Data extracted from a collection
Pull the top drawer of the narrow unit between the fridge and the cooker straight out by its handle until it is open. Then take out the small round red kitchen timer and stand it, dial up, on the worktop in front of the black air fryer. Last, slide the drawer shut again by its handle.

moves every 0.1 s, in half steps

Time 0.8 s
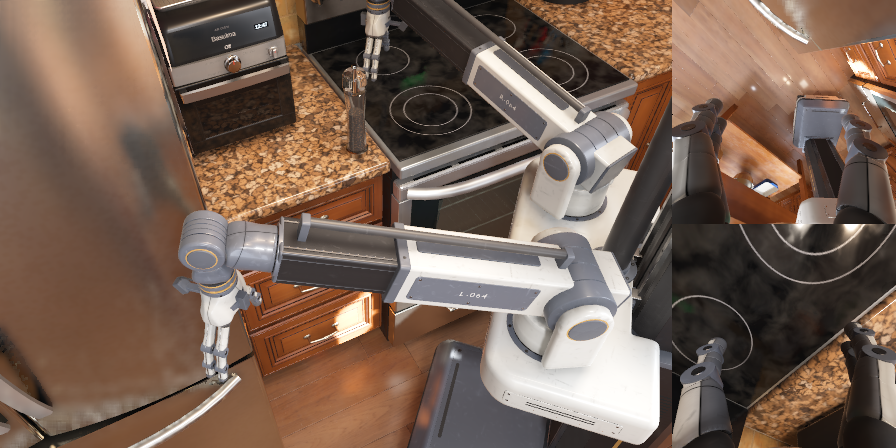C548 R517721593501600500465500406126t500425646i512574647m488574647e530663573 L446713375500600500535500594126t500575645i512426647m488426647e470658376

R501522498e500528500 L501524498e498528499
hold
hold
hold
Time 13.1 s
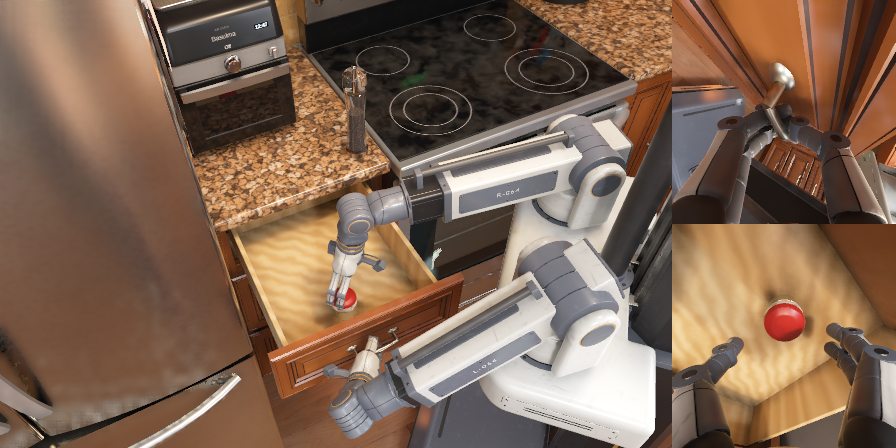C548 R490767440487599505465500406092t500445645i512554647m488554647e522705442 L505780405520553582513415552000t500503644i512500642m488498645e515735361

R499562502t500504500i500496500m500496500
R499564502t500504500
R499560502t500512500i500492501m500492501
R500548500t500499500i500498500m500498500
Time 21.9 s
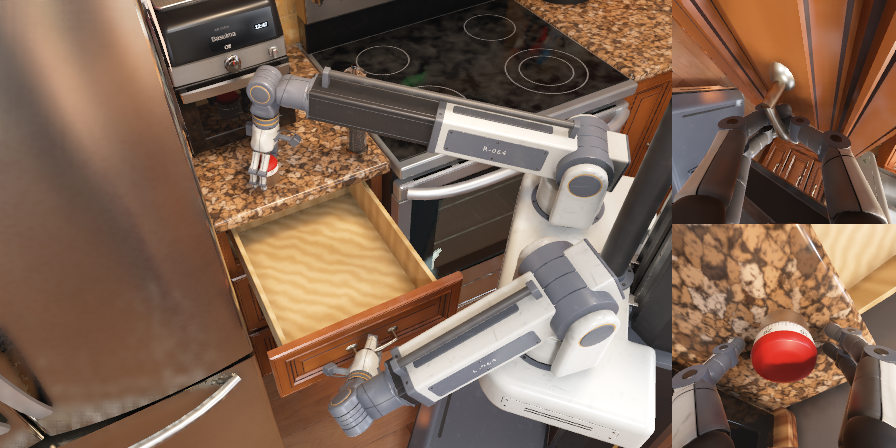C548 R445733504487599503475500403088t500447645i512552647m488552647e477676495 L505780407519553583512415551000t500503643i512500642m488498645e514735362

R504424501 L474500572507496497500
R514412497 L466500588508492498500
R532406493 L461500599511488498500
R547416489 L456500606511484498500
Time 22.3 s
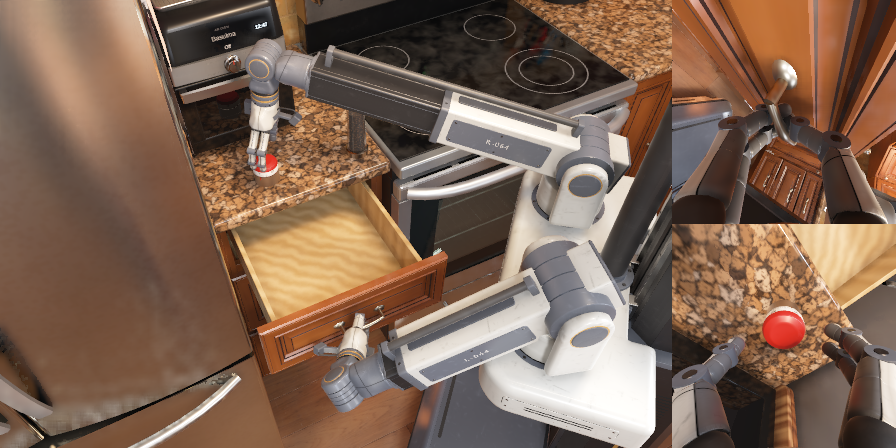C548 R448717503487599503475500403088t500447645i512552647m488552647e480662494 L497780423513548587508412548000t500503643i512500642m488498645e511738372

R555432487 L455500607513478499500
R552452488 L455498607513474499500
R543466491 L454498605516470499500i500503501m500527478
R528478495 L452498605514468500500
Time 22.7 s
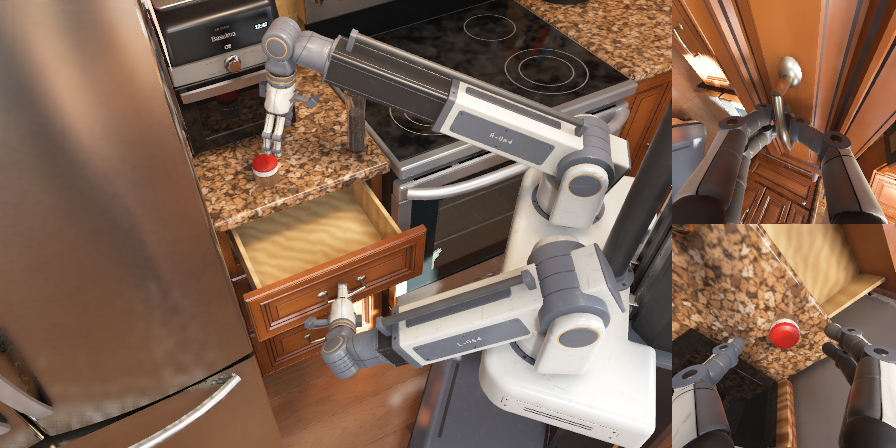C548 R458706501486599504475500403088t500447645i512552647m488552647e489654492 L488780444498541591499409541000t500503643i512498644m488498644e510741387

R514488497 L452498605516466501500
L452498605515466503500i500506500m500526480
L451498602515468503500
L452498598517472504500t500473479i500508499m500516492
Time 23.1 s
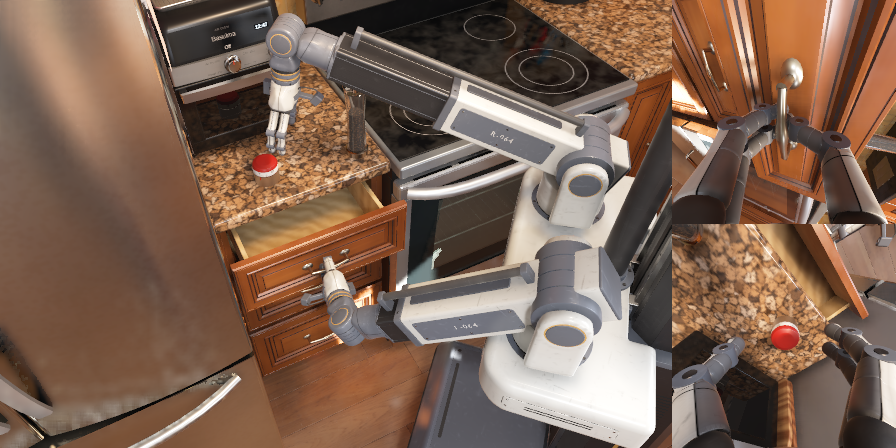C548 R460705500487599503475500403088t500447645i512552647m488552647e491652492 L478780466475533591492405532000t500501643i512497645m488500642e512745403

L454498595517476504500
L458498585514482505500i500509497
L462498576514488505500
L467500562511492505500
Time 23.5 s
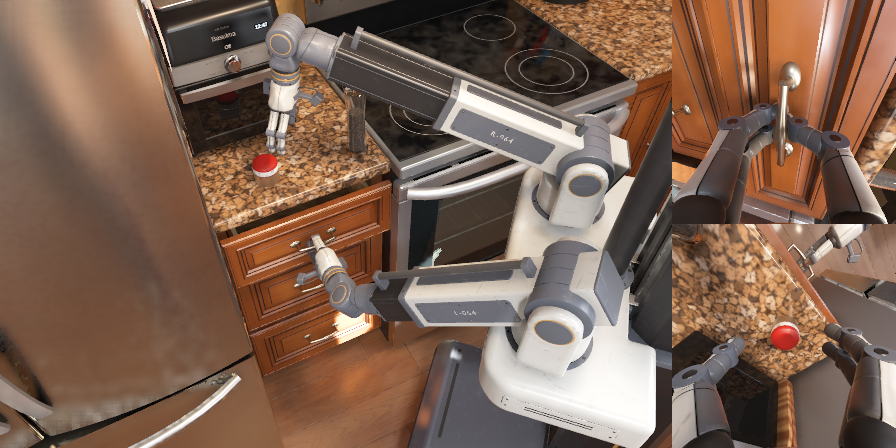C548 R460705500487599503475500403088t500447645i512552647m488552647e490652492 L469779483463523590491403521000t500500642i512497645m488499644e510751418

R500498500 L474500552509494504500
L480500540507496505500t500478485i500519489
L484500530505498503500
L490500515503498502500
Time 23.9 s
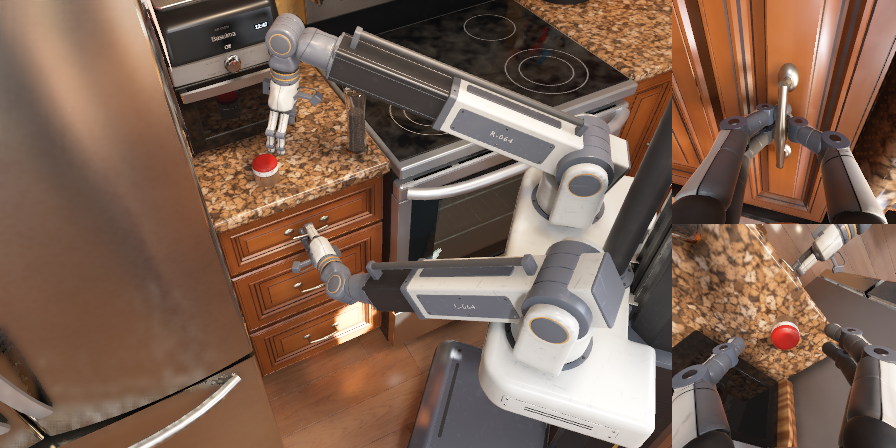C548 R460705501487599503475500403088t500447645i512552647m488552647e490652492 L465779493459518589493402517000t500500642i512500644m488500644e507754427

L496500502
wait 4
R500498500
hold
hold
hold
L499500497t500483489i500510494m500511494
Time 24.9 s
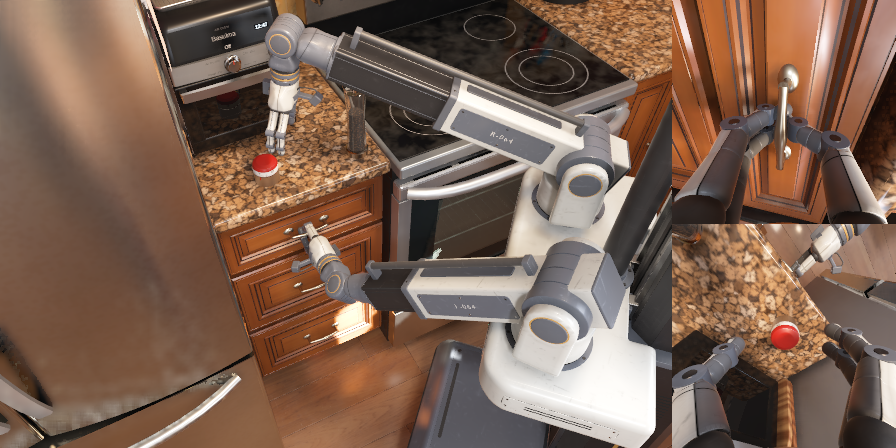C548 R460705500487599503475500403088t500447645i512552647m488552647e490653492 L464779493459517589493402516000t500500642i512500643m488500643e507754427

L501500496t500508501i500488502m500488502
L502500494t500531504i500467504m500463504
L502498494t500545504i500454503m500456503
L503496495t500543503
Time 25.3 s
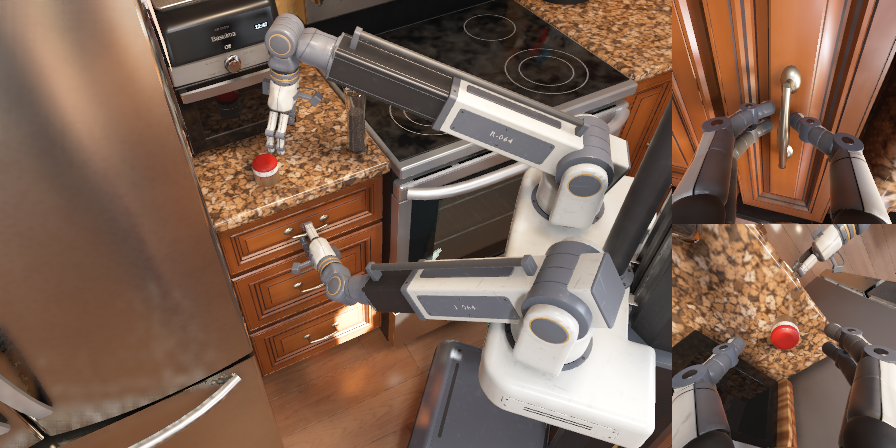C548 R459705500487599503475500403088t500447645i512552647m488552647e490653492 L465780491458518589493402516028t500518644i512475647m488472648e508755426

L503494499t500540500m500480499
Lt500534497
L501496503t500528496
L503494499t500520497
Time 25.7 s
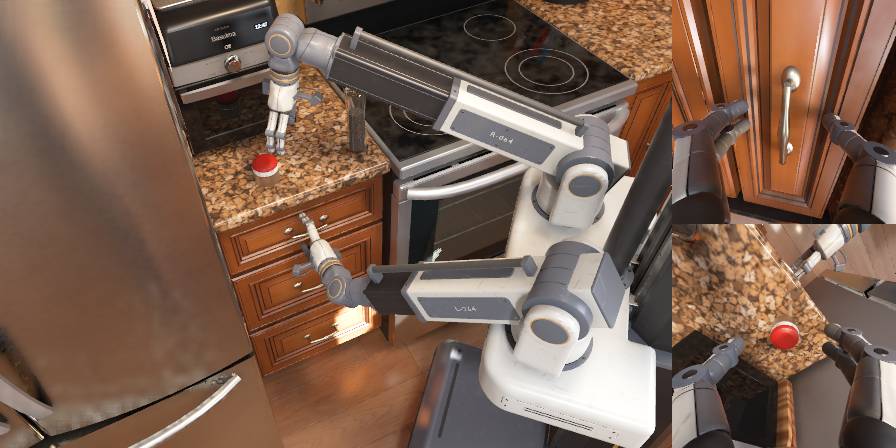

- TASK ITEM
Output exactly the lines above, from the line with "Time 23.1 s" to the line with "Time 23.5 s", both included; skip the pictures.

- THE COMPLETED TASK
Time 23.1 s
C548 R460705500487599503475500403088t500447645i512552647m488552647e491652492 L478780466475533591492405532000t500501643i512497645m488500642e512745403

L454498595517476504500
L458498585514482505500i500509497
L462498576514488505500
L467500562511492505500
Time 23.5 s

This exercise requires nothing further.